Editorial
Los venezolanos afrontan este domingo una cita decisiva para su futuro. El chavismo y la coalición opositora se miden en unas elecciones presidenciales por primera vez desde 2013. El hecho en sí reviste una enorme importancia después de unos comicios, los celebrados en 2018, en los que Nicolás Maduro no tuvo contrincantes de peso debido al boicot de la mayoría de los partidos rivales por falta de garantías. En esta ocasión, en cambio, las fuerzas antichavistas mayoritarias lograron un acuerdo a pesar de la inhabilitación de la candidata elegida en primarias, María Corina Machado. La veterana dirigente —encuadrada en la derecha, aunque alejada de la retórica populista de Milei o Bolsonaro— ha sido el motor de la campaña de su sustituto, el diplomático Edmundo González Urrutia.
Este es el segundo hecho relevante: la oposición aceptó participar bajo unas condiciones que no le son favorables. El chavismo, que lleva 25 años en el poder, controla toda la maquinaria del Estado, empezando por el árbitro, el Consejo Nacional Electoral (CNE). A esto hay que sumarle el bloqueo de la candidatura de Machado y la exclusión de la que durante unos días fue su suplente, Corina Yoris. Después empezó el acoso a los asesores y trabajadores de la campaña opositora, con decenas de detenciones. Finalmente, la prometida observación internacional ha quedado reducida a delegacionesç de Gobiernos amigos como China y algunos organismos independientes, como el Centro Carter, con limitada capacidad de fiscalización en todo el territorio y en las más de 30.000 mesas electorales.
La mayoría de las encuestas fiables reflejan una ventaja nítida de la oposición. Sin embargo, no hay que subestimar el arraigo del movimiento bolivariano, la fidelidad de amplios sectores sociales beneficiarios de ayudas y subsidios y los posibles efectos electorales de la mejora económica experimentada en los últimos años. La plana mayor del Gobierno se niega a contemplar públicamente un posible escenario de derrota, aunque algunos cargos, como el propio hijo de Nicolás Maduro, afirman que estarían dispuestos a entregar el mando. El clima es de máxima tensión y el presidente ha dado muestras de nerviosismo en los últimos días ante los emplazamientos, desde la izquierda, del brasileño Lula da Silva y del expresidente argentino Alberto Fernández. Los dos le dejaron claro justo eso: que en caso de perder debe aceptar el resultado. Su respuesta fue retirar la invitación a Fernández como observador.
El chavismo teme una participación masiva y hará lo posible para impedirla, igual que hizo para torpedear el derecho a voto de millones de migrantes: solo pudieron registrarse 69.000 de los aproximadamente cinco millones con derecho a voto, según la ONU. Pero si todas las voces democráticas, dentro y fuera de Venezuela, exigen a Maduro que se vaya si pierde, también la oposición debe estar dispuesta a aceptar cualquier resultado, siempre que no se demuestren irregularidades en el proceso de votación.

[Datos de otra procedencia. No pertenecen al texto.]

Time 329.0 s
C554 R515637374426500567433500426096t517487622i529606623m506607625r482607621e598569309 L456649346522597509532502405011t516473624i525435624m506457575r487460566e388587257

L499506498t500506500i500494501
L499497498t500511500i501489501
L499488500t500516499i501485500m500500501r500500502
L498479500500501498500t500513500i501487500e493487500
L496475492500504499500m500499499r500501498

Hay un precedente importante. En 2015, el Gobierno de Maduro reconoció la derrota en unas elecciones parlamentarias, aunque dos años después la justicia controlada por el oficialismo despojó a la Asamblea Nacional de sus competencias. En este caso la ecuación es todavía más compleja, porque a un triunfo de la oposición le seguiría una larga y difícil transición, cinco meses llenos de incógnitas sobre el futuro del presidente y de su círculo, que afrontan procesos enel Tribunal Penal Internacional. Pero la alternancia es la esencia de un sistema democrático. Los ojos del mundo están puestos sobre Venezuela.